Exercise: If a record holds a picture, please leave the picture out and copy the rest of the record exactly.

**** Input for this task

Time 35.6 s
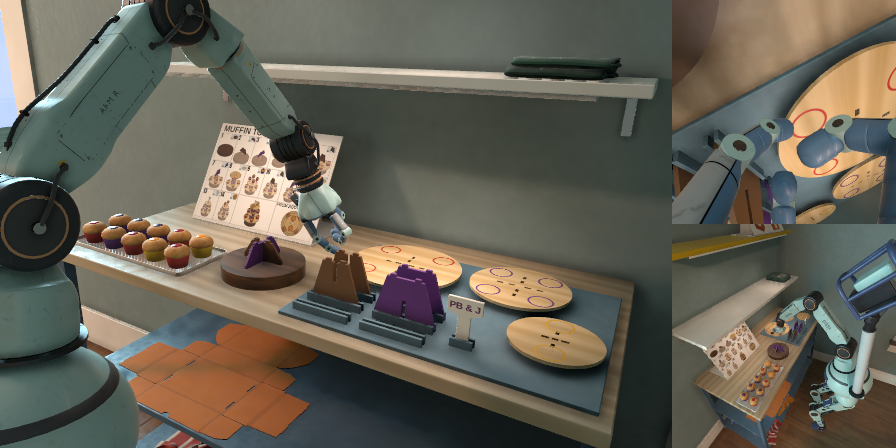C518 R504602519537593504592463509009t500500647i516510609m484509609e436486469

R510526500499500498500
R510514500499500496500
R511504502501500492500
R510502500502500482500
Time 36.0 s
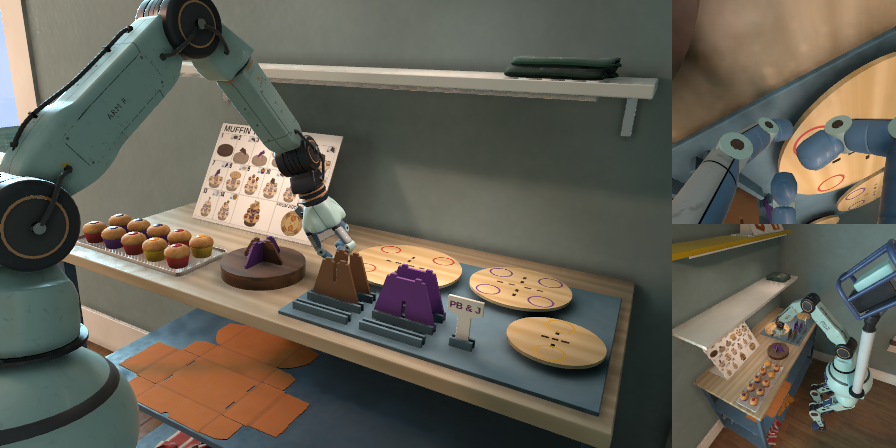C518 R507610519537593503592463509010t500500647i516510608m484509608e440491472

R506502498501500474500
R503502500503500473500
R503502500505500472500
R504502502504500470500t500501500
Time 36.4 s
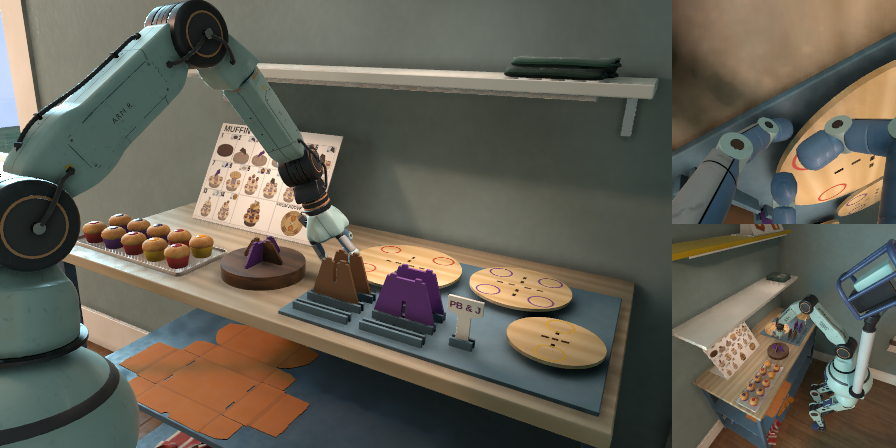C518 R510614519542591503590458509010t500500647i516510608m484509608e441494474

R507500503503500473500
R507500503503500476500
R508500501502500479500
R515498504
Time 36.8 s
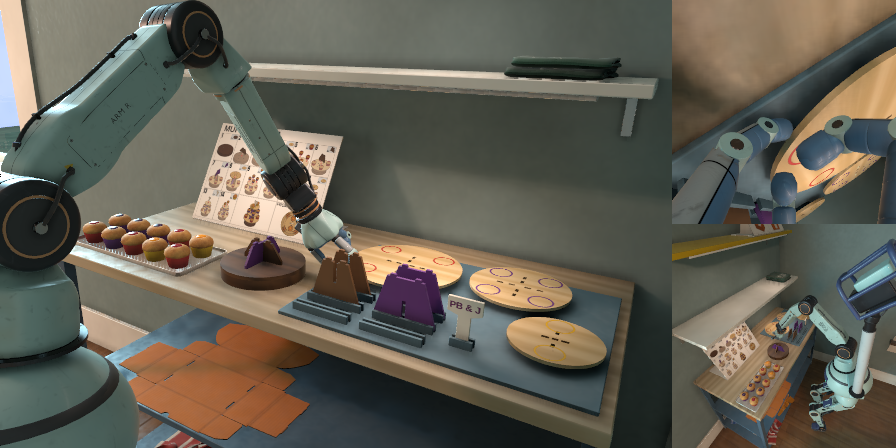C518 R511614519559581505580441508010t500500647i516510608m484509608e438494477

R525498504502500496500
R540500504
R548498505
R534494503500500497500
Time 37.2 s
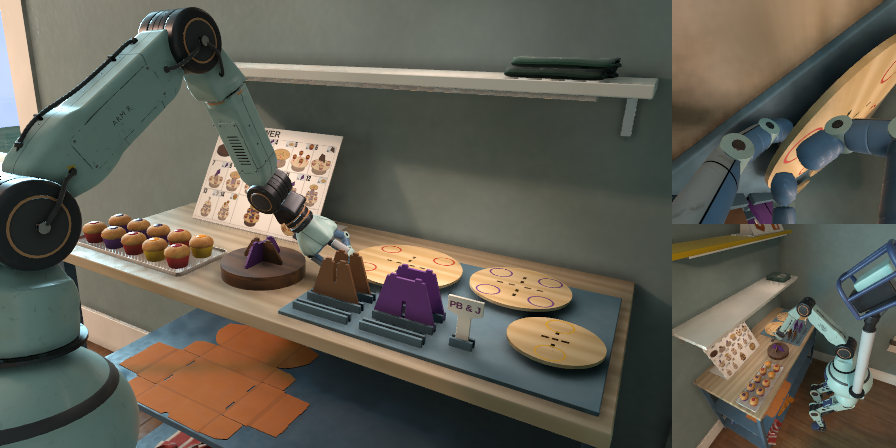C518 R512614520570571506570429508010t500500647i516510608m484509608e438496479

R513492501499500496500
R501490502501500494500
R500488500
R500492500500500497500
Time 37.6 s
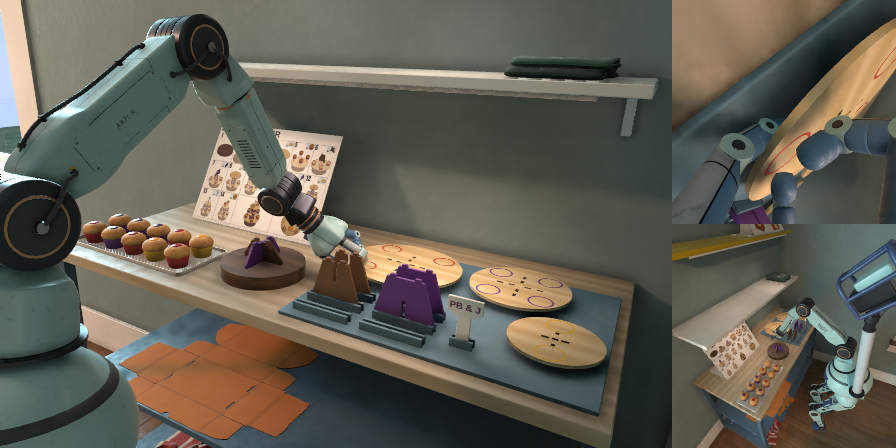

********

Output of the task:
Time 35.6 s
C518 R504602519537593504592463509009t500500647i516510609m484509609e436486469

R510526500499500498500
R510514500499500496500
R511504502501500492500
R510502500502500482500
Time 36.0 s
C518 R507610519537593503592463509010t500500647i516510608m484509608e440491472

R506502498501500474500
R503502500503500473500
R503502500505500472500
R504502502504500470500t500501500
Time 36.4 s
C518 R510614519542591503590458509010t500500647i516510608m484509608e441494474

R507500503503500473500
R507500503503500476500
R508500501502500479500
R515498504
Time 36.8 s
C518 R511614519559581505580441508010t500500647i516510608m484509608e438494477

R525498504502500496500
R540500504
R548498505
R534494503500500497500
Time 37.2 s
C518 R512614520570571506570429508010t500500647i516510608m484509608e438496479

R513492501499500496500
R501490502501500494500
R500488500
R500492500500500497500
Time 37.6 s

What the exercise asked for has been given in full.